The news: Amazon and NBCUniversal introduced advertising innovations for their streaming services at Monday’s IAB NewFronts.
The impact: While Amazon didn't name specific brands that are beta testing VPP, it did report that one consumer packaged goods brand saw a 6.9% increase in favorability as well as a 14.7% jump in purchase intent attributable to its VPP campaign.
Zoom out: Product placement has been a fixture of television advertising since its debut, but digital and streaming TV is rethinking the concept.
The number of streaming services is on the rise: 65% of paid video subscribers owned three or more subscriptions in 2021, up from just 32% in 2018, per Activate. That’s likely to lead more consumers to ad-supported platforms, which is why Netflix is openly mulling its ad-supported tier plans. But no platform wants to disturb the viewing experience more than necessary—which means platforms may see product placements as a legitimate way to bring in ad revenue without interrupting the viewing experience.
Will it work? In-scene ads, shown on billboards in the background, are not particularly obtrusive. But marketers may find it difficult to engage customers if the brand is only shown in a brief period.
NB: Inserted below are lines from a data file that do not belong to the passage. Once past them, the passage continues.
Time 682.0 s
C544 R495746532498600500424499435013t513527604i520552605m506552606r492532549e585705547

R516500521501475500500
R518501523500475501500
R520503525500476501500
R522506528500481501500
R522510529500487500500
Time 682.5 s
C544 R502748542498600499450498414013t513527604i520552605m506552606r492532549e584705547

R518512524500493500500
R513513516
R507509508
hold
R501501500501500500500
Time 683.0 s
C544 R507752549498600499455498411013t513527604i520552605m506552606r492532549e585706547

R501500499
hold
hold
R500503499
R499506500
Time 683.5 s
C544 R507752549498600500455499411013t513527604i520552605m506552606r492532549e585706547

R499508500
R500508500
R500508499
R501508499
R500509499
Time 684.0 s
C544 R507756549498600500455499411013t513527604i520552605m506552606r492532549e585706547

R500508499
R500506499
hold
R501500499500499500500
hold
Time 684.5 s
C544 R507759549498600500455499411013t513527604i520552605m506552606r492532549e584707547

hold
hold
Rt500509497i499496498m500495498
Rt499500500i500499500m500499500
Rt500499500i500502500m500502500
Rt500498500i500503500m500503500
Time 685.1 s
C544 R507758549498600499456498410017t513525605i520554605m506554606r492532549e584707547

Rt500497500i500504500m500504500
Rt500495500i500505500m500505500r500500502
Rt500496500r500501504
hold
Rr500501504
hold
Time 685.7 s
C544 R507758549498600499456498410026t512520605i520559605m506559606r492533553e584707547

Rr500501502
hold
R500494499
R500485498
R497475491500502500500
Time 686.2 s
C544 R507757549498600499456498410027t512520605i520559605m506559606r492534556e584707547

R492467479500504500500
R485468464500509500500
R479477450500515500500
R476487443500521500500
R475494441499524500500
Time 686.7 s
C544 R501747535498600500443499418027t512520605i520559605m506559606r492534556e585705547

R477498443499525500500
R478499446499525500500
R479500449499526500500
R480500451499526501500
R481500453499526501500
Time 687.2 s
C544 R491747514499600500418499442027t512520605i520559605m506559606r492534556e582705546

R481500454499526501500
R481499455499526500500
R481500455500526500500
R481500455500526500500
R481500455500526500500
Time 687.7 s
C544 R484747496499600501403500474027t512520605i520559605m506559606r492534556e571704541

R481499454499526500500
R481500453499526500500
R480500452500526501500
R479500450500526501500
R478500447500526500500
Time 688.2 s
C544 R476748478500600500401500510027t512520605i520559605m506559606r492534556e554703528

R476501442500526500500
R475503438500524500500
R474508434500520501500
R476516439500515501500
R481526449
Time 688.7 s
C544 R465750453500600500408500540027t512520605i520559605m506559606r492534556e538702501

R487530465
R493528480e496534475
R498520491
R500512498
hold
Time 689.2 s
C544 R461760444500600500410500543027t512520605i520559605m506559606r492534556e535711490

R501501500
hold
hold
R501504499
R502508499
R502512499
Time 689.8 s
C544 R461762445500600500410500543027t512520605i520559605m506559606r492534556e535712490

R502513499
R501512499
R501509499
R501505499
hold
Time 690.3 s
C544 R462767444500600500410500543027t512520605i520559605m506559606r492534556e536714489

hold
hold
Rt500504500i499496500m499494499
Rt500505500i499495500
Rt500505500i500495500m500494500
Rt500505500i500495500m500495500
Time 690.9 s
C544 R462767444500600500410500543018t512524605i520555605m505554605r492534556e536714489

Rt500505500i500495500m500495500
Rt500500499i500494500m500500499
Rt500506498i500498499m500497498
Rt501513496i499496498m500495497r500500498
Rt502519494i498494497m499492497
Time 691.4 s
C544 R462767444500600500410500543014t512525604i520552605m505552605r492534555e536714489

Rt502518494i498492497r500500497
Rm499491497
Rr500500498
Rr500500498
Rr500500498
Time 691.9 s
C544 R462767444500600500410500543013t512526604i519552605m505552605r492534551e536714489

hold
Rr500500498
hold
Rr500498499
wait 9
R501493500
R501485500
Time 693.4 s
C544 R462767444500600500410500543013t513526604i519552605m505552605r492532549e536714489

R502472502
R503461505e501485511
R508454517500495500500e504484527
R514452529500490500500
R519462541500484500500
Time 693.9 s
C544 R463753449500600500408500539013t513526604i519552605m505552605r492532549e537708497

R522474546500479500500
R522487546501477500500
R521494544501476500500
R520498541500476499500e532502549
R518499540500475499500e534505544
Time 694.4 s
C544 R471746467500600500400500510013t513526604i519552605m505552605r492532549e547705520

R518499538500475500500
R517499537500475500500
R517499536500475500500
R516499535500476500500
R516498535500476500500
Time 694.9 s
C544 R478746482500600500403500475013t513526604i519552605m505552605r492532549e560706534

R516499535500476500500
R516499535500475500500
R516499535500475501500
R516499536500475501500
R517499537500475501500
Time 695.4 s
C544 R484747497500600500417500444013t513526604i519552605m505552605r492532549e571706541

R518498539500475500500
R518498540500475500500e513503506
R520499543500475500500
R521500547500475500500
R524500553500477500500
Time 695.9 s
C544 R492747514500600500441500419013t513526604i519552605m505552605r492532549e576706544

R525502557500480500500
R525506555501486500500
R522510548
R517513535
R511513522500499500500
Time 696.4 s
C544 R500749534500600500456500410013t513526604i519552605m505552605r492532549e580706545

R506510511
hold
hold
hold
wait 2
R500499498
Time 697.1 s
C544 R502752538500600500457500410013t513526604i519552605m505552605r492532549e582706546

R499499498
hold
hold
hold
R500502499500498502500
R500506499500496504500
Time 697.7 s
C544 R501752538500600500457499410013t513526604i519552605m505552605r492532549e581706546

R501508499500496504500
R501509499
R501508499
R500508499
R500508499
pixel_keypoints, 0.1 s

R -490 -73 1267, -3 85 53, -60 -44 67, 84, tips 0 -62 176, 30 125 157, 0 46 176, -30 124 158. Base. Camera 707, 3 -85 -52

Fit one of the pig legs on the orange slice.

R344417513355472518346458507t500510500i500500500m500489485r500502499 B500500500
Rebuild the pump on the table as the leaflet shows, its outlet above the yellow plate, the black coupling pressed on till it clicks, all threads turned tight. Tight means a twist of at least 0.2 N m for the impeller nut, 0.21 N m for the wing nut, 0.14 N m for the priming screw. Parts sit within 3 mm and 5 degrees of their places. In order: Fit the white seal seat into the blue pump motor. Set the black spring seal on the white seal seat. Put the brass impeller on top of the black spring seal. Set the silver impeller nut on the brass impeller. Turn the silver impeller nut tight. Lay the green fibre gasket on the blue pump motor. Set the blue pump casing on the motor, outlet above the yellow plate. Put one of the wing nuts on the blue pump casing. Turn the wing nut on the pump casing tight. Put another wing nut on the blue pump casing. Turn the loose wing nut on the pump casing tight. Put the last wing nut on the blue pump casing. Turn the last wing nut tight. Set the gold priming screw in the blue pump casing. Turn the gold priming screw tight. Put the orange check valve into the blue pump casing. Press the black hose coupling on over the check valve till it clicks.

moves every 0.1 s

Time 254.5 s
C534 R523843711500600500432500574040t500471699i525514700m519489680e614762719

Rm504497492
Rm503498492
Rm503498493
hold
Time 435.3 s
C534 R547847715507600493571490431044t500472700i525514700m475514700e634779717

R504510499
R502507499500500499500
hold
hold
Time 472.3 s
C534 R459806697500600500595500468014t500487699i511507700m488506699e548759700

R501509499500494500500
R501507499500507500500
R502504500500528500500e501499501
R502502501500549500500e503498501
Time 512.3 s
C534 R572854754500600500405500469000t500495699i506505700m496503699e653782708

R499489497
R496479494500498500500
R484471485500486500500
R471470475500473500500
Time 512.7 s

Tread carefully: While "product placement has the potential to explode," says Beth Fossen, assistant professor of marketing at Indiana University, marketers must tread carefully and not be too overt. That’s because viewers are averse to "persuasion knowledge," when they become overtly aware someone is trying to sell them something. If VPPs become less subtle, they have the potential to disrupt the viewing experience and even backfire.
What it means: The flexibility afforded by dynamic product placements is vast; as this technology proliferates and expands, expect more brands to experiment within this space to break through the cluttered advertising landscape.